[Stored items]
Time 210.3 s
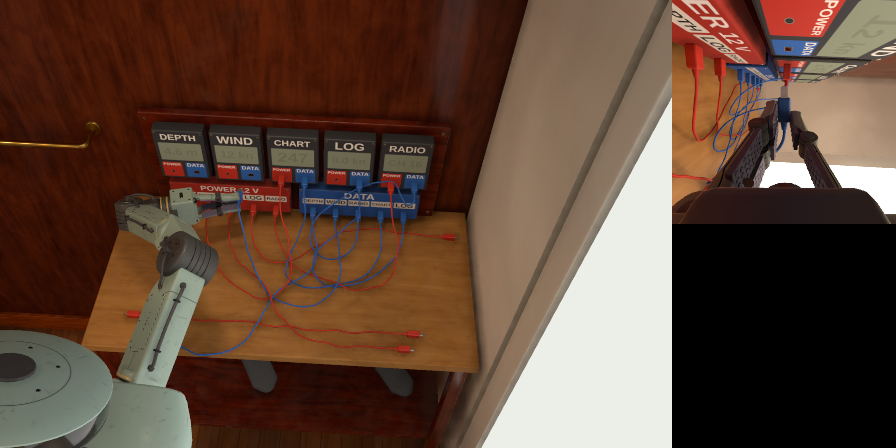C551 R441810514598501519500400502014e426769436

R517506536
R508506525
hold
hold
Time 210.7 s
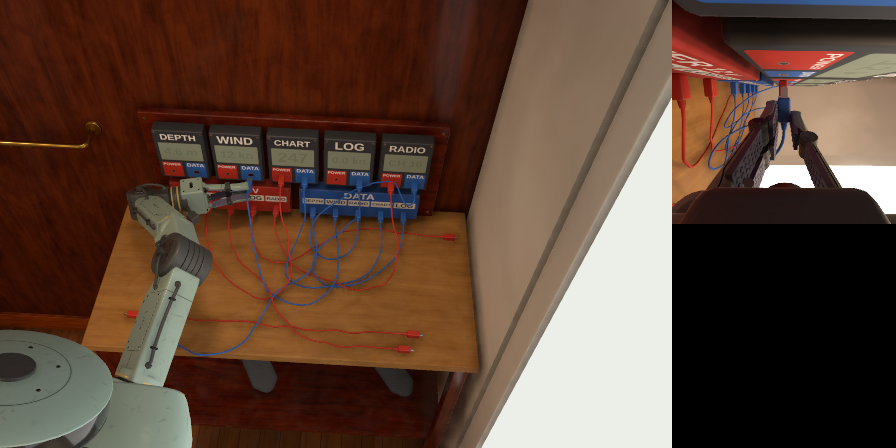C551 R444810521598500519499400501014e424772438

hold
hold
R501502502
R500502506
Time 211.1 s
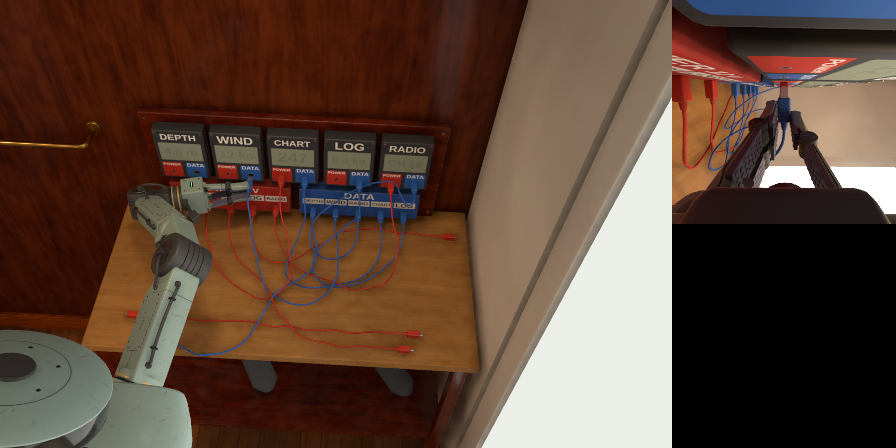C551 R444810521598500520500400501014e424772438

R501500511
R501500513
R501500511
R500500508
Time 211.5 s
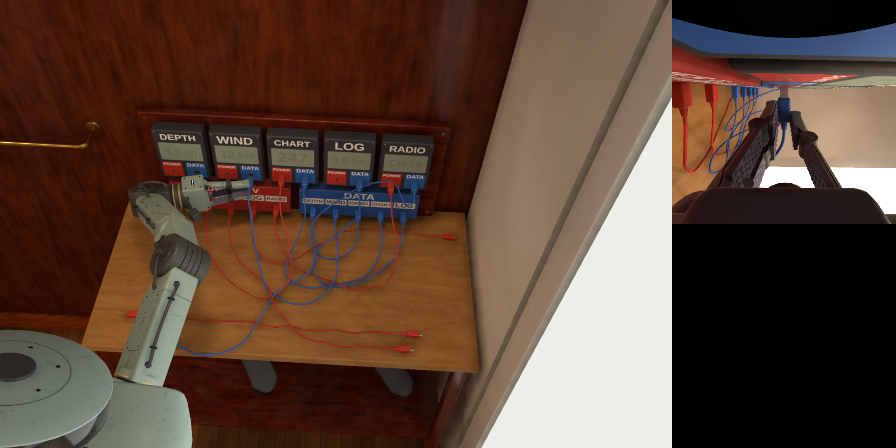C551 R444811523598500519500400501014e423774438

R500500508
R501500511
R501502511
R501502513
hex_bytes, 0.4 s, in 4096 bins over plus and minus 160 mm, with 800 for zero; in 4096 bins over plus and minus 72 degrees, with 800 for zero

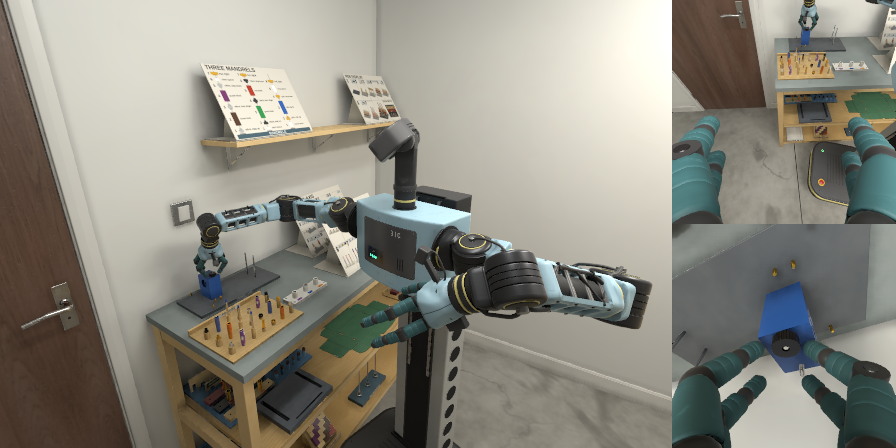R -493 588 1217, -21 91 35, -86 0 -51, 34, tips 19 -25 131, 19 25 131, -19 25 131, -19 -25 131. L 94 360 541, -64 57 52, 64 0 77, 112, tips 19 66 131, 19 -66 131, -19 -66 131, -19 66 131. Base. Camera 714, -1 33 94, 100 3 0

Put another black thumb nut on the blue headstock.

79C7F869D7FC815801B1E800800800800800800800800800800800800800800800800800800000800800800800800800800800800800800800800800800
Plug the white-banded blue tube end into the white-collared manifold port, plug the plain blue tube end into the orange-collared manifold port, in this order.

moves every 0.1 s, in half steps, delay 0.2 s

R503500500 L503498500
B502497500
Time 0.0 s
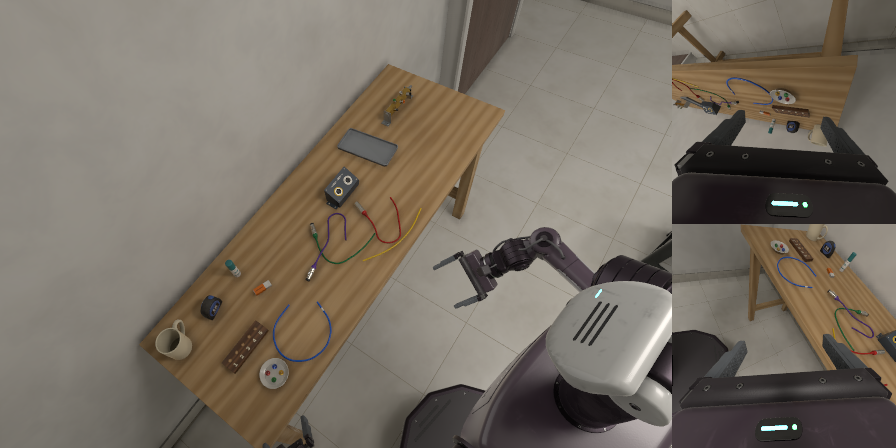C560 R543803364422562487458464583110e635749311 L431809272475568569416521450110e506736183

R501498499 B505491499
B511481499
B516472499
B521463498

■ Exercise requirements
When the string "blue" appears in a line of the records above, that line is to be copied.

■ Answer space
Put another black thumb nut on the blue headstock.
Plug the white-banded blue tube end into the white-collared manifold port, plug the plain blue tube end into the orange-collared manifold port, in this order.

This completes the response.